Finistère. Journée de mobilisation intersyndicale contre la précarité

L’intersyndicale CGT-FO-FSU-Solidaires appelle à manifester samedi 1er  décembre 2018 dans cinq villes du Finistère contre la précarité et le chômage.

« Nous organisons une manifestation le premier samedi du mois de décembre depuis plusieurs années contre la précarité et le chômage , explique Olivier Le Pichon, secrétaire général de la CGT Pays de Brest.

Nous l’avons ouverte cette année à d’autres thématiques par rapport au contexte actuel. Le gouvernement d’un côté et le patronat de l’autre ne répondent pas à ces questions sociales. Les gilets jaunes posent les questions de la vie chère et du pouvoir d’achat, on comprend leur colère. »
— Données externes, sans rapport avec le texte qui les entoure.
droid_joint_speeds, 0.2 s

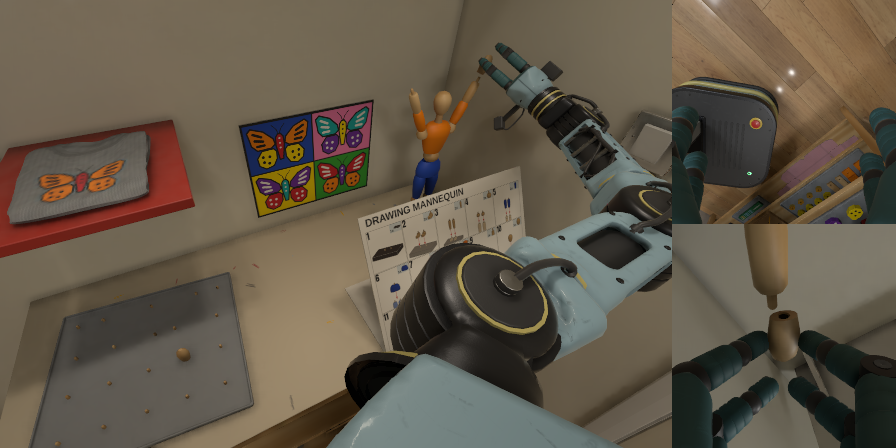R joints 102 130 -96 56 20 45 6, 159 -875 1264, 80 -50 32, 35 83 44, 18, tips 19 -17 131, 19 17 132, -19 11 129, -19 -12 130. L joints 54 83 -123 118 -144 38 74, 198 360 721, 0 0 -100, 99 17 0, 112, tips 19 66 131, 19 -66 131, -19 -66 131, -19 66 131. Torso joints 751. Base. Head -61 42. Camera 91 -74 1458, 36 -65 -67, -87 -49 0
Samedi, quatre syndicats (CGT, FO, Solidaires, et FSU) appellent à manifester pour une hausse des salaires, la prise en charge du transport par les employeurs, une TVA à 5,5 % pour les produits de première nécessité, une fiscalité juste et le rétablissement de l’impôt sur la fortune. « Justice fiscale, sociale et écologique sont indissociables. On ne lâchera pas le morceau » , soutient-il.

Les rassemblements

Plusieurs points de rassemblement sont prévus samedi, dans le Finistère.

Brest, la manifestation 15 h, place de la Liberté.

Quimper, 14 h, place Saint-Corentin

Morlaix, 14 h place Edmond-Puyo

Landerneau, 11 h, devant la permanence de la député LREM Graziella Melchior.

Châteaulin, 11h,  devant la permanence du député LREM Richard Ferrand.